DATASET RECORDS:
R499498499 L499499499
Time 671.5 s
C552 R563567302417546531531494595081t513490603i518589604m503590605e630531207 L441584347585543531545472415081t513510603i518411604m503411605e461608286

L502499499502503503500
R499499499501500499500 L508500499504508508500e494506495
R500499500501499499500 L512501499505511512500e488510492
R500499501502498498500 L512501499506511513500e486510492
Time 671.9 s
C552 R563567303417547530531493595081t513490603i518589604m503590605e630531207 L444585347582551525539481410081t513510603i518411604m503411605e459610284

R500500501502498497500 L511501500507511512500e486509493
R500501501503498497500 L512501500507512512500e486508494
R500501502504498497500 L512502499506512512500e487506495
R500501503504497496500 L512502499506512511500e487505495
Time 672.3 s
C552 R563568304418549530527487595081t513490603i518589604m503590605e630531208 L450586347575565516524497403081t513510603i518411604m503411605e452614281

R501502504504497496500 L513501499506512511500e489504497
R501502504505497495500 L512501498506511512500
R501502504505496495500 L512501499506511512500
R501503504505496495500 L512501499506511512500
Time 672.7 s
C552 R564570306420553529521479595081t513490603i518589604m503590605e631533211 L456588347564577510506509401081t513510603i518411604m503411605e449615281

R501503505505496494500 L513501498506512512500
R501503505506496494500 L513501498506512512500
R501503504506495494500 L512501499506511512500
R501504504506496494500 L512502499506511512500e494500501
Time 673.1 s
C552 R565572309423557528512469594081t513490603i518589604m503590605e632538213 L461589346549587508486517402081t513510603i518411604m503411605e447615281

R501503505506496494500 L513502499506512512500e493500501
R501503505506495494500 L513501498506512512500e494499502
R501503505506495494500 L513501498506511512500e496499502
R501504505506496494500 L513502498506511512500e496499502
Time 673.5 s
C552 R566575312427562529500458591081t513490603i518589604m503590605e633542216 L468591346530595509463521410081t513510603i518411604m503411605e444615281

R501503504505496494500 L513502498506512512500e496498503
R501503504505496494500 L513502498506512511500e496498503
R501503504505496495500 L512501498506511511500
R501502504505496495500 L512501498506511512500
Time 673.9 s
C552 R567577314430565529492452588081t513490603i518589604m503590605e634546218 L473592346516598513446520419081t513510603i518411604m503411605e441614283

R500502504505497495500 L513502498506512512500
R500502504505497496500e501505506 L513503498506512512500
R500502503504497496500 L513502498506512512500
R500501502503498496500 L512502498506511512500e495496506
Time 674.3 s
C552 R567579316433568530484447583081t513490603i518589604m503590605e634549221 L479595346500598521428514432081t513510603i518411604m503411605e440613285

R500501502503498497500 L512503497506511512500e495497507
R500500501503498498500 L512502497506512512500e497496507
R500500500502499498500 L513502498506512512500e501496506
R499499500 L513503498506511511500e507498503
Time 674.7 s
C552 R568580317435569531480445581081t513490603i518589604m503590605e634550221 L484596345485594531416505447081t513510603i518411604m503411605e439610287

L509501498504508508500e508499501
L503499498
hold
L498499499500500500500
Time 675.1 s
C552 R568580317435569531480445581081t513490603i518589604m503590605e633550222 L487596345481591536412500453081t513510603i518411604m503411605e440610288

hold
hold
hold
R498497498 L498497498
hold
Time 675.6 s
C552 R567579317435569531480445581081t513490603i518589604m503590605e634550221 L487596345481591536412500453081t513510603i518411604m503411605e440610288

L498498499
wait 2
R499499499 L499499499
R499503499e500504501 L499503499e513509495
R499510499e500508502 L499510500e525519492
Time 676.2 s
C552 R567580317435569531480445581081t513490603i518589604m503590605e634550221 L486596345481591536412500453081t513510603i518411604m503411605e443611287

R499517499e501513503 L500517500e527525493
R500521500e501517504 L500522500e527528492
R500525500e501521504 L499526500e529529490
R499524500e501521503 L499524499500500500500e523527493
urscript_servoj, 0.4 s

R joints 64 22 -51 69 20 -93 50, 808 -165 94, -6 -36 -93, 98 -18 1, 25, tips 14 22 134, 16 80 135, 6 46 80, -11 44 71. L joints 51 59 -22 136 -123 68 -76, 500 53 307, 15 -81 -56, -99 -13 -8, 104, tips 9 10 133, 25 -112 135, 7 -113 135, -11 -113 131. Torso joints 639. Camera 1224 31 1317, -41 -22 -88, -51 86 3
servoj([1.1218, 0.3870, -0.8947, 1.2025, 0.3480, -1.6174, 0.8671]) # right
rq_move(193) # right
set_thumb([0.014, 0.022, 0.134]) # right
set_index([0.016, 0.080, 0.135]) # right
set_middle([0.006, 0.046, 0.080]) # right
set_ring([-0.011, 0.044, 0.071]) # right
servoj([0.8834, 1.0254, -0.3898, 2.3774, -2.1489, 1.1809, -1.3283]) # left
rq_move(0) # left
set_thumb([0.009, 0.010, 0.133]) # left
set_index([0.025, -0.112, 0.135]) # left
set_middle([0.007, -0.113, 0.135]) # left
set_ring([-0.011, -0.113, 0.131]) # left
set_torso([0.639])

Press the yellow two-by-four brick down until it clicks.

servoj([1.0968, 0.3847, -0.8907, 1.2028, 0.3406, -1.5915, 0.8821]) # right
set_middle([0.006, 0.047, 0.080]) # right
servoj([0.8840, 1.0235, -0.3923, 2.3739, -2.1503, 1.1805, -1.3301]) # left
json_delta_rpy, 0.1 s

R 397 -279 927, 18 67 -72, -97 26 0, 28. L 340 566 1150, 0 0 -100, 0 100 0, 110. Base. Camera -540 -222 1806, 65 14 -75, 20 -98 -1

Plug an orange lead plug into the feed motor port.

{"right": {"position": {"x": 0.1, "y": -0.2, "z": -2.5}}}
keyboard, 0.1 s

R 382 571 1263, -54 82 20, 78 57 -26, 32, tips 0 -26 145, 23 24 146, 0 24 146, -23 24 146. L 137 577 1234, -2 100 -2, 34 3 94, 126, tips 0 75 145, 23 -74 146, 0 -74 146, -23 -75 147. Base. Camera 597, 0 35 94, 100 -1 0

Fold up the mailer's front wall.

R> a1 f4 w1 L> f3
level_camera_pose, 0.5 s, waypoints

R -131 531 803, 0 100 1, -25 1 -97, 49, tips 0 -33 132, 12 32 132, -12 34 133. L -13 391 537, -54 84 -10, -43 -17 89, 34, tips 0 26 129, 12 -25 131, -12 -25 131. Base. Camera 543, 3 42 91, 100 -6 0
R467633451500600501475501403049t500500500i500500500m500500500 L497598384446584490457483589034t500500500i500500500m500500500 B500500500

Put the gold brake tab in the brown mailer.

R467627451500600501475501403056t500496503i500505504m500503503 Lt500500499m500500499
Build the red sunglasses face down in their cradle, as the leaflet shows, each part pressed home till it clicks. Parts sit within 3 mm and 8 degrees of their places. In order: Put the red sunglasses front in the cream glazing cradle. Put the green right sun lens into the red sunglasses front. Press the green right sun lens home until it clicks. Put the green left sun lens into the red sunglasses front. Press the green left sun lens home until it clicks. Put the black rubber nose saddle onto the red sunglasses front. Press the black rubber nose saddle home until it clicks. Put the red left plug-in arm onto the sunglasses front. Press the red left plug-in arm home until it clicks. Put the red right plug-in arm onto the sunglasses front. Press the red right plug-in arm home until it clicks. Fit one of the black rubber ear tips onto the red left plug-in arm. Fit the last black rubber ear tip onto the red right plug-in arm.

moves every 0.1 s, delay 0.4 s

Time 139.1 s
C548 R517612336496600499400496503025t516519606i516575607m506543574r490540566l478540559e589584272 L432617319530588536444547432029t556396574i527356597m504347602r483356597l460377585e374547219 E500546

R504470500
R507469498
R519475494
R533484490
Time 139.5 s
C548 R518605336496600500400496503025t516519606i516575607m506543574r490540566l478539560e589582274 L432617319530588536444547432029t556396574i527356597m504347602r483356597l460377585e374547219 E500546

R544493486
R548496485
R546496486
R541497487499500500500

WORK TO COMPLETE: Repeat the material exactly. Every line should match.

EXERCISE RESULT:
R499498499 L499499499
Time 671.5 s
C552 R563567302417546531531494595081t513490603i518589604m503590605e630531207 L441584347585543531545472415081t513510603i518411604m503411605e461608286

L502499499502503503500
R499499499501500499500 L508500499504508508500e494506495
R500499500501499499500 L512501499505511512500e488510492
R500499501502498498500 L512501499506511513500e486510492
Time 671.9 s
C552 R563567303417547530531493595081t513490603i518589604m503590605e630531207 L444585347582551525539481410081t513510603i518411604m503411605e459610284

R500500501502498497500 L511501500507511512500e486509493
R500501501503498497500 L512501500507512512500e486508494
R500501502504498497500 L512502499506512512500e487506495
R500501503504497496500 L512502499506512511500e487505495
Time 672.3 s
C552 R563568304418549530527487595081t513490603i518589604m503590605e630531208 L450586347575565516524497403081t513510603i518411604m503411605e452614281

R501502504504497496500 L513501499506512511500e489504497
R501502504505497495500 L512501498506511512500
R501502504505496495500 L512501499506511512500
R501503504505496495500 L512501499506511512500
Time 672.7 s
C552 R564570306420553529521479595081t513490603i518589604m503590605e631533211 L456588347564577510506509401081t513510603i518411604m503411605e449615281

R501503505505496494500 L513501498506512512500
R501503505506496494500 L513501498506512512500
R501503504506495494500 L512501499506511512500
R501504504506496494500 L512502499506511512500e494500501
Time 673.1 s
C552 R565572309423557528512469594081t513490603i518589604m503590605e632538213 L461589346549587508486517402081t513510603i518411604m503411605e447615281

R501503505506496494500 L513502499506512512500e493500501
R501503505506495494500 L513501498506512512500e494499502
R501503505506495494500 L513501498506511512500e496499502
R501504505506496494500 L513502498506511512500e496499502
Time 673.5 s
C552 R566575312427562529500458591081t513490603i518589604m503590605e633542216 L468591346530595509463521410081t513510603i518411604m503411605e444615281

R501503504505496494500 L513502498506512512500e496498503
R501503504505496494500 L513502498506512511500e496498503
R501503504505496495500 L512501498506511511500
R501502504505496495500 L512501498506511512500
Time 673.9 s
C552 R567577314430565529492452588081t513490603i518589604m503590605e634546218 L473592346516598513446520419081t513510603i518411604m503411605e441614283

R500502504505497495500 L513502498506512512500
R500502504505497496500e501505506 L513503498506512512500
R500502503504497496500 L513502498506512512500
R500501502503498496500 L512502498506511512500e495496506
Time 674.3 s
C552 R567579316433568530484447583081t513490603i518589604m503590605e634549221 L479595346500598521428514432081t513510603i518411604m503411605e440613285

R500501502503498497500 L512503497506511512500e495497507
R500500501503498498500 L512502497506512512500e497496507
R500500500502499498500 L513502498506512512500e501496506
R499499500 L513503498506511511500e507498503
Time 674.7 s
C552 R568580317435569531480445581081t513490603i518589604m503590605e634550221 L484596345485594531416505447081t513510603i518411604m503411605e439610287

L509501498504508508500e508499501
L503499498
hold
L498499499500500500500
Time 675.1 s
C552 R568580317435569531480445581081t513490603i518589604m503590605e633550222 L487596345481591536412500453081t513510603i518411604m503411605e440610288

hold
hold
hold
R498497498 L498497498
hold
Time 675.6 s
C552 R567579317435569531480445581081t513490603i518589604m503590605e634550221 L487596345481591536412500453081t513510603i518411604m503411605e440610288

L498498499
wait 2
R499499499 L499499499
R499503499e500504501 L499503499e513509495
R499510499e500508502 L499510500e525519492
Time 676.2 s
C552 R567580317435569531480445581081t513490603i518589604m503590605e634550221 L486596345481591536412500453081t513510603i518411604m503411605e443611287

R499517499e501513503 L500517500e527525493
R500521500e501517504 L500522500e527528492
R500525500e501521504 L499526500e529529490
R499524500e501521503 L499524499500500500500e523527493
urscript_servoj, 0.4 s

R joints 64 22 -51 69 20 -93 50, 808 -165 94, -6 -36 -93, 98 -18 1, 25, tips 14 22 134, 16 80 135, 6 46 80, -11 44 71. L joints 51 59 -22 136 -123 68 -76, 500 53 307, 15 -81 -56, -99 -13 -8, 104, tips 9 10 133, 25 -112 135, 7 -113 135, -11 -113 131. Torso joints 639. Camera 1224 31 1317, -41 -22 -88, -51 86 3
servoj([1.1218, 0.3870, -0.8947, 1.2025, 0.3480, -1.6174, 0.8671]) # right
rq_move(193) # right
set_thumb([0.014, 0.022, 0.134]) # right
set_index([0.016, 0.080, 0.135]) # right
set_middle([0.006, 0.046, 0.080]) # right
set_ring([-0.011, 0.044, 0.071]) # right
servoj([0.8834, 1.0254, -0.3898, 2.3774, -2.1489, 1.1809, -1.3283]) # left
rq_move(0) # left
set_thumb([0.009, 0.010, 0.133]) # left
set_index([0.025, -0.112, 0.135]) # left
set_middle([0.007, -0.113, 0.135]) # left
set_ring([-0.011, -0.113, 0.131]) # left
set_torso([0.639])

Press the yellow two-by-four brick down until it clicks.

servoj([1.0968, 0.3847, -0.8907, 1.2028, 0.3406, -1.5915, 0.8821]) # right
set_middle([0.006, 0.047, 0.080]) # right
servoj([0.8840, 1.0235, -0.3923, 2.3739, -2.1503, 1.1805, -1.3301]) # left
json_delta_rpy, 0.1 s

R 397 -279 927, 18 67 -72, -97 26 0, 28. L 340 566 1150, 0 0 -100, 0 100 0, 110. Base. Camera -540 -222 1806, 65 14 -75, 20 -98 -1

Plug an orange lead plug into the feed motor port.

{"right": {"position": {"x": 0.1, "y": -0.2, "z": -2.5}}}
keyboard, 0.1 s

R 382 571 1263, -54 82 20, 78 57 -26, 32, tips 0 -26 145, 23 24 146, 0 24 146, -23 24 146. L 137 577 1234, -2 100 -2, 34 3 94, 126, tips 0 75 145, 23 -74 146, 0 -74 146, -23 -75 147. Base. Camera 597, 0 35 94, 100 -1 0

Fold up the mailer's front wall.

R> a1 f4 w1 L> f3
level_camera_pose, 0.5 s, waypoints

R -131 531 803, 0 100 1, -25 1 -97, 49, tips 0 -33 132, 12 32 132, -12 34 133. L -13 391 537, -54 84 -10, -43 -17 89, 34, tips 0 26 129, 12 -25 131, -12 -25 131. Base. Camera 543, 3 42 91, 100 -6 0
R467633451500600501475501403049t500500500i500500500m500500500 L497598384446584490457483589034t500500500i500500500m500500500 B500500500

Put the gold brake tab in the brown mailer.

R467627451500600501475501403056t500496503i500505504m500503503 Lt500500499m500500499
Build the red sunglasses face down in their cradle, as the leaflet shows, each part pressed home till it clicks. Parts sit within 3 mm and 8 degrees of their places. In order: Put the red sunglasses front in the cream glazing cradle. Put the green right sun lens into the red sunglasses front. Press the green right sun lens home until it clicks. Put the green left sun lens into the red sunglasses front. Press the green left sun lens home until it clicks. Put the black rubber nose saddle onto the red sunglasses front. Press the black rubber nose saddle home until it clicks. Put the red left plug-in arm onto the sunglasses front. Press the red left plug-in arm home until it clicks. Put the red right plug-in arm onto the sunglasses front. Press the red right plug-in arm home until it clicks. Fit one of the black rubber ear tips onto the red left plug-in arm. Fit the last black rubber ear tip onto the red right plug-in arm.

moves every 0.1 s, delay 0.4 s

Time 139.1 s
C548 R517612336496600499400496503025t516519606i516575607m506543574r490540566l478540559e589584272 L432617319530588536444547432029t556396574i527356597m504347602r483356597l460377585e374547219 E500546

R504470500
R507469498
R519475494
R533484490
Time 139.5 s
C548 R518605336496600500400496503025t516519606i516575607m506543574r490540566l478539560e589582274 L432617319530588536444547432029t556396574i527356597m504347602r483356597l460377585e374547219 E500546

R544493486
R548496485
R546496486
R541497487499500500500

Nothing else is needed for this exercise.